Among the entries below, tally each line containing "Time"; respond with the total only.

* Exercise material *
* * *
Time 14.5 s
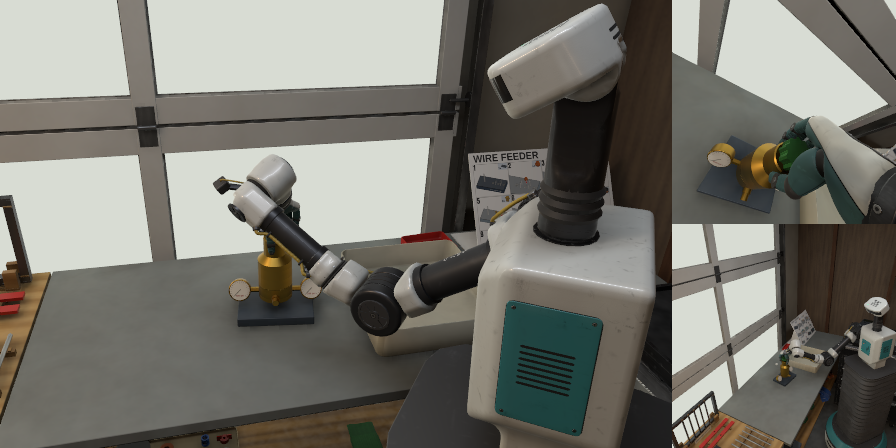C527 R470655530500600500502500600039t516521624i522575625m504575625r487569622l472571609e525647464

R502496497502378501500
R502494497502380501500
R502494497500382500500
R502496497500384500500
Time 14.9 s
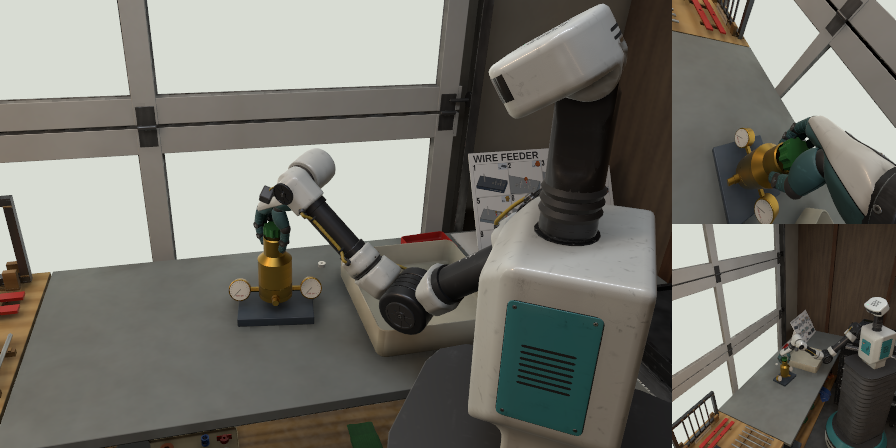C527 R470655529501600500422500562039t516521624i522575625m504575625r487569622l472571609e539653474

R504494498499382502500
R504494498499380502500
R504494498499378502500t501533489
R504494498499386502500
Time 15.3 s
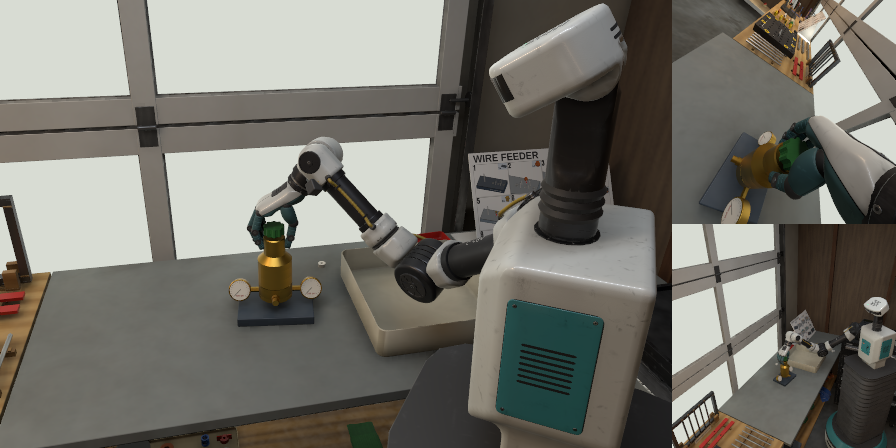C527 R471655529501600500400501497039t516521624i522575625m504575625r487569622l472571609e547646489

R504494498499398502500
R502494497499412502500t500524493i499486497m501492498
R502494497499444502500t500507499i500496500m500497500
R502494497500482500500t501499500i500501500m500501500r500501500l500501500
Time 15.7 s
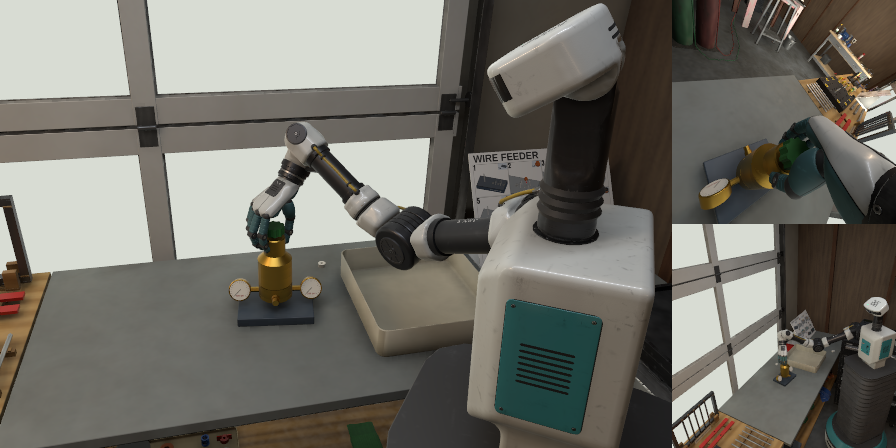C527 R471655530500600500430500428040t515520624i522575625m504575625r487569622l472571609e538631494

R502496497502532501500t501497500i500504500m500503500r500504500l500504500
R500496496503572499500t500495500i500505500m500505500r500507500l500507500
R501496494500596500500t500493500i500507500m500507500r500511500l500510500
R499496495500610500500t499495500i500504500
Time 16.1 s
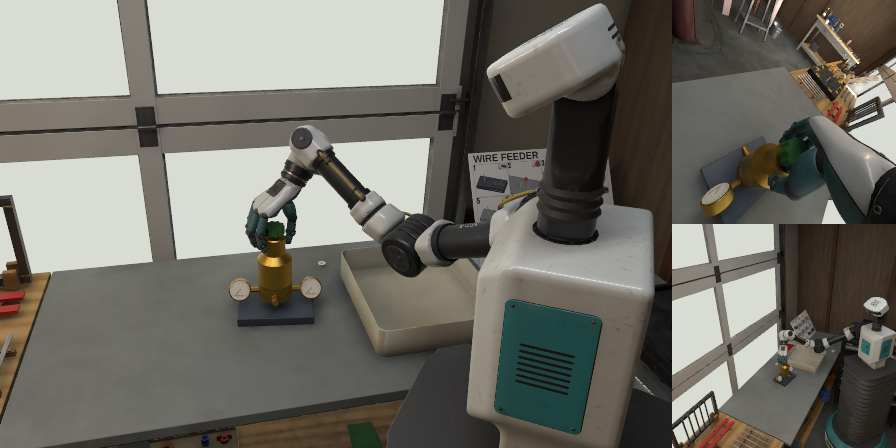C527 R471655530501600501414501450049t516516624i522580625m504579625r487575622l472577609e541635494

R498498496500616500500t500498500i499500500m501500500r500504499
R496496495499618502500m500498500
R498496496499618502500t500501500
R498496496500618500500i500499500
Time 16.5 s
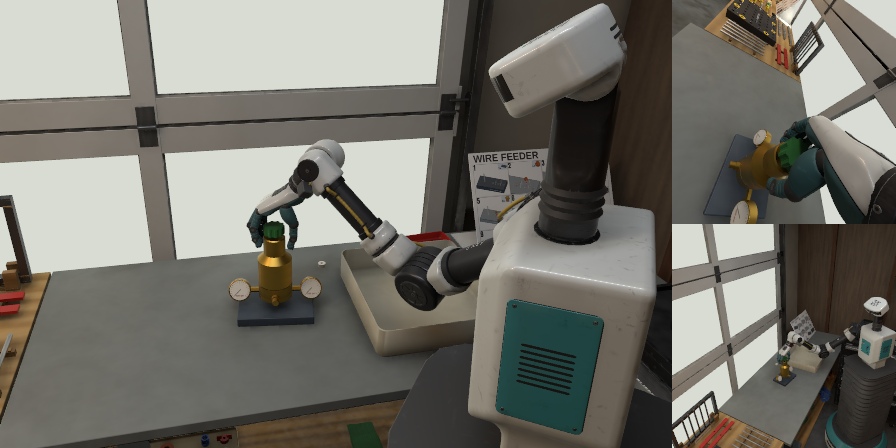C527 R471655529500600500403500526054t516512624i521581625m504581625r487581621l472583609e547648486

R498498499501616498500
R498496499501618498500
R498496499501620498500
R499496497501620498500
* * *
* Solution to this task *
6